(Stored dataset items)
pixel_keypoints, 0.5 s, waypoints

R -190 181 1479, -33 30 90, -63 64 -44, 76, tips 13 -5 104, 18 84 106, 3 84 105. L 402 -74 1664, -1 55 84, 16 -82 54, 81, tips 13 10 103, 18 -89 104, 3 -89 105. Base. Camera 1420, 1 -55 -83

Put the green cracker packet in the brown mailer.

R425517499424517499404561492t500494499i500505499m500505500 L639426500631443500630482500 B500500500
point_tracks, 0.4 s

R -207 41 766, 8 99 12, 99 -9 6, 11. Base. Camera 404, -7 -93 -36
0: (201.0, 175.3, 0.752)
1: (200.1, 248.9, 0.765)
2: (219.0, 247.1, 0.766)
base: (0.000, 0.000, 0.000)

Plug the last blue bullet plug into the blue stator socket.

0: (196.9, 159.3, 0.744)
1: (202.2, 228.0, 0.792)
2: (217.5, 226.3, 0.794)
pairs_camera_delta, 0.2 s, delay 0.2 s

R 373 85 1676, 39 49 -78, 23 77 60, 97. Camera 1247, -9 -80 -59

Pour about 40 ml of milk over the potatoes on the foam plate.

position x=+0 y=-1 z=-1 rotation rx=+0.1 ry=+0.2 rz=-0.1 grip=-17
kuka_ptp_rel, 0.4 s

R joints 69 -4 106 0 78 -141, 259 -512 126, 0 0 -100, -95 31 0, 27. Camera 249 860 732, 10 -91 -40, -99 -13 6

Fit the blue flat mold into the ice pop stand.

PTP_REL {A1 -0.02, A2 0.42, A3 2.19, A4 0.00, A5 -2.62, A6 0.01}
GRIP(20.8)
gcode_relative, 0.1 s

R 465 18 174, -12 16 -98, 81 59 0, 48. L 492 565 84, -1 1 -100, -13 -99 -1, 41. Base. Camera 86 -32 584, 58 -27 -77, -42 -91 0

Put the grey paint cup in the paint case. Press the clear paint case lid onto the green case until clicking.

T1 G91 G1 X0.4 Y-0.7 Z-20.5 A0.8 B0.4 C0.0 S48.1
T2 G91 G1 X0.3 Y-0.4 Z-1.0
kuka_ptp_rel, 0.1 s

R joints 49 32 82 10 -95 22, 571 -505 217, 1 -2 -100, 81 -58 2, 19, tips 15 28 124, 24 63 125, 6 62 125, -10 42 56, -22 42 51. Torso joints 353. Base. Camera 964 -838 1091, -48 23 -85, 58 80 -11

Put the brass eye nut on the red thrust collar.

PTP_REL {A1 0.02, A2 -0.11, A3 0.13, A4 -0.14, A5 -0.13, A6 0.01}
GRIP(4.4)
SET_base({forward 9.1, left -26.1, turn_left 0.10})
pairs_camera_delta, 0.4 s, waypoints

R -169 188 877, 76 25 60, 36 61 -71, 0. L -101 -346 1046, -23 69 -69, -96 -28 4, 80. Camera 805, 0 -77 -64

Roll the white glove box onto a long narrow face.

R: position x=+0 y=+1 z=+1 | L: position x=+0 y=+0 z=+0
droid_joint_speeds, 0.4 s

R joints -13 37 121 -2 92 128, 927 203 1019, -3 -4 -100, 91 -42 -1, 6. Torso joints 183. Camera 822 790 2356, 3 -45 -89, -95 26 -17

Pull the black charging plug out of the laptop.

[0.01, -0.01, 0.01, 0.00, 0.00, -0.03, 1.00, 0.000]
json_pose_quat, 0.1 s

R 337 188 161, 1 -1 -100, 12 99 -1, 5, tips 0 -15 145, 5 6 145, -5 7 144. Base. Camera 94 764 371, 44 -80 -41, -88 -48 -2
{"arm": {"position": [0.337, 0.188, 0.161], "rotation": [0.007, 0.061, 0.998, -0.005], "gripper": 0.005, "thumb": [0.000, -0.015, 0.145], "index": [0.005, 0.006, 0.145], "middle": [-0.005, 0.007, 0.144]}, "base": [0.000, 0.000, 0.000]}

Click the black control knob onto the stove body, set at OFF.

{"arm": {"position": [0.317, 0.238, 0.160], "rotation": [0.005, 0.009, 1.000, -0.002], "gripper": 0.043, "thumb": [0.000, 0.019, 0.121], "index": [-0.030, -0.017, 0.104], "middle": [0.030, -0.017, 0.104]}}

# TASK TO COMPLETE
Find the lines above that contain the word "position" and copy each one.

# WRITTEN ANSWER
position x=+0 y=-1 z=-1 rotation rx=+0.1 ry=+0.2 rz=-0.1 grip=-17
R: position x=+0 y=+1 z=+1 | L: position x=+0 y=+0 z=+0
{"arm": {"position": [0.337, 0.188, 0.161], "rotation": [0.007, 0.061, 0.998, -0.005], "gripper": 0.005, "thumb": [0.000, -0.015, 0.145], "index": [0.005, 0.006, 0.145], "middle": [-0.005, 0.007, 0.144]}, "base": [0.000, 0.000, 0.000]}
{"arm": {"position": [0.317, 0.238, 0.160], "rotation": [0.005, 0.009, 1.000, -0.002], "gripper": 0.043, "thumb": [0.000, 0.019, 0.121], "index": [-0.030, -0.017, 0.104], "middle": [0.030, -0.017, 0.104]}}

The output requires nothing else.